Big Data/Machine Learning/AI
Prediction of Acute and Chronic Kidney Diseases During the Post-COVID-19 Pandemic with Machine Learning Models: Utilizing National Electronic Health Records in the US Yue Zhang* Yue Zhang Nasrollah Ghahramani Vernon M. Chinchilli Djibril M. Ba
Background: COVID-19 infections have been demonstrated to impact acute kidney injury (AKI) and chronic kidney disease (CKD). However, the application of machine learning (ML) algorithms to predict the risk of AKI and CKD during the post-pandemic period is lacking. We aimed to leverage large electronic health records (EHR) and ML algorithms to predict the risk of incident AKI and CKD in both the short and long term during the post-pandemic period and to translate our ML models into a practical webpage application.
Methods: National EHR data from TriNetX were used, emulating a prospective cohort from 07/01/2022 to 03/31/2024, which was separated into training and testing datasets. A total of 69 baseline variables were included, with demographics, comorbidities, lab test results, vital signs, medication histories, hospitalization visits, and COVID-19-related variables. Two prediction windows, 1 month and 1 year from the index dates, were defined to identify the incidence of AKI and CKD. Eight machine learning models, primarily including adaptive boosting (AdaBoost), extreme gradient boosting (XGBoost), neural network (NN), and random forest (RF), were applied. Cross-validation and model tuning were conducted during the training process. Six evaluation metrics, including the area under the receiver-operating-characteristic curve (AUROC), were used to compare model performance. A combination of model-driven, data-driven, and clinical-driven methods was employed to identify the final models. An application with the final models was built using the R Shiny framework.

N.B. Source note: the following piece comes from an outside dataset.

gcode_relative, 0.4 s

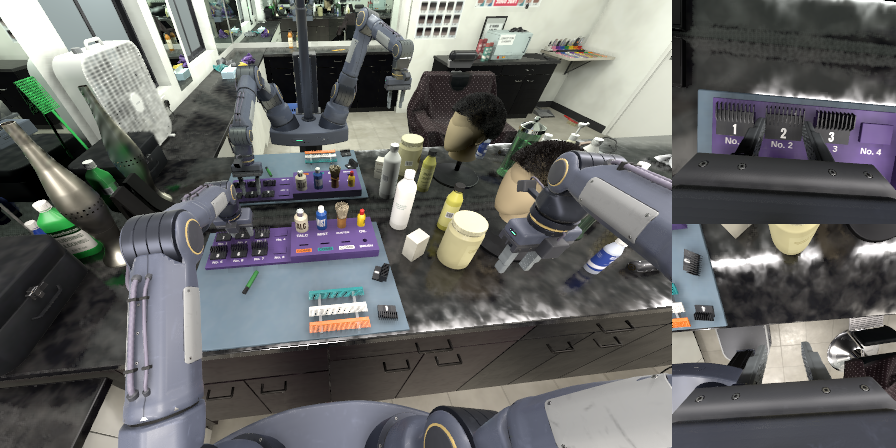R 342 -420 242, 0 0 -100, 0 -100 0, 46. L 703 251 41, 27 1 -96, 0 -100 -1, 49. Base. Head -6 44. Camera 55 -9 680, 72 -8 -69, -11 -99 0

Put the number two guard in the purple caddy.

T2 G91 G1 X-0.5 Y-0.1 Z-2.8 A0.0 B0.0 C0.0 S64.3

Results: A total of 104,565 patients were included in this study. The final models, incorporating 9 variables—primarily including eGFR, inpatient visit number, and COVID-19 infection counts—were selected. XGBoost demonstrated the best performance for predicting the incidence of AKI in 1 month (AUROC = 0.803), AKI in 1 year (AUROC = 0.799), and CKD in 1 year (AUROC = 0.894). Random Forest (RF) was selected for predicting the incidence of CKD in 1 month (AUROC = 0.896). Number of COVID-19 infections was shown to be a critical factor for inclusion in the prediction model. The final models were translated into a convenient tool to facilitate their use in clinical settings.

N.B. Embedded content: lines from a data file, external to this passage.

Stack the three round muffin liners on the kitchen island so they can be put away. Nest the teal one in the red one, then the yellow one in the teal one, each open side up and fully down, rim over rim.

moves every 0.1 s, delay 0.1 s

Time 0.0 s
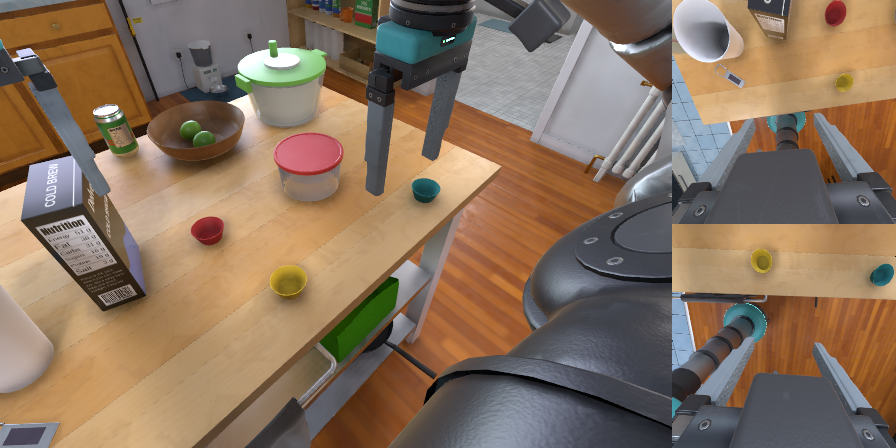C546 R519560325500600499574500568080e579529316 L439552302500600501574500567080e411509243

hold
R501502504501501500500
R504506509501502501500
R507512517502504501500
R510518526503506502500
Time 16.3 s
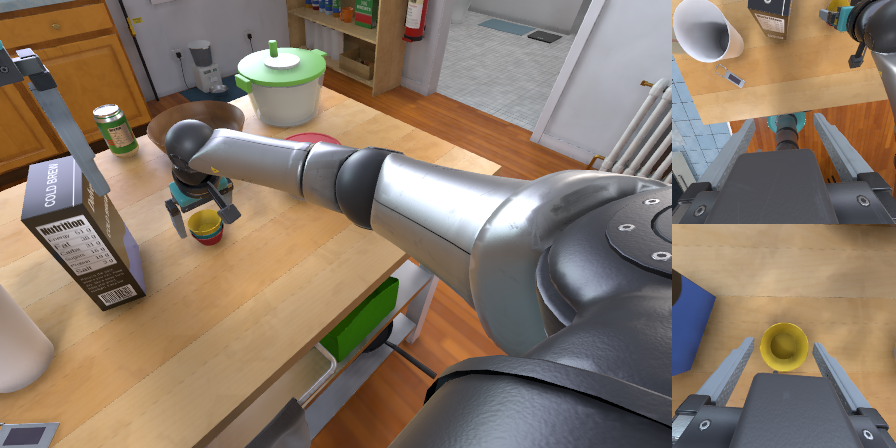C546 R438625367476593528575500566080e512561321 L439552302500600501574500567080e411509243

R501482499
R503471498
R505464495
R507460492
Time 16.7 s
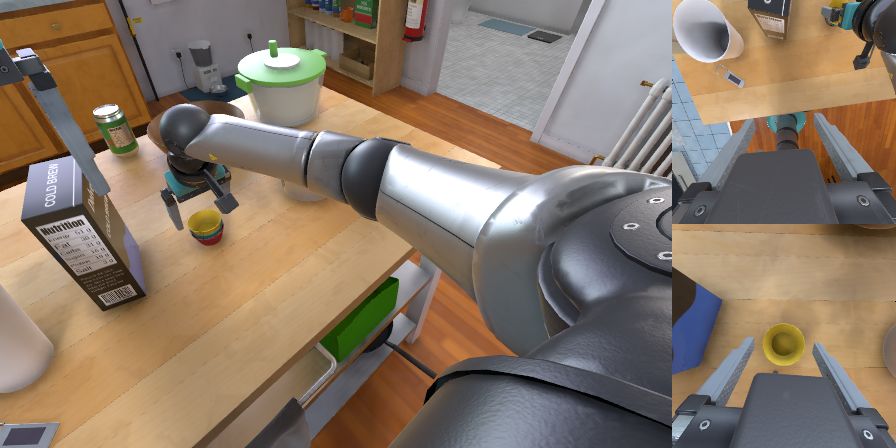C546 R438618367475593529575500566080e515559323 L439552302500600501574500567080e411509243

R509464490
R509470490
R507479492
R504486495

Conclusions: Our study demonstrates the applicability of using large national EHR data in developing high-performance machine learning models to predict AKI and CKD risks in the post-COVID-19 period. Incorporating the number of COVID-19 infections in the past year showed improved prediction performance and should be considered in future models for kidney disease prediction. A user-friendly application was created to support clinicians in risk assessment and surveillance.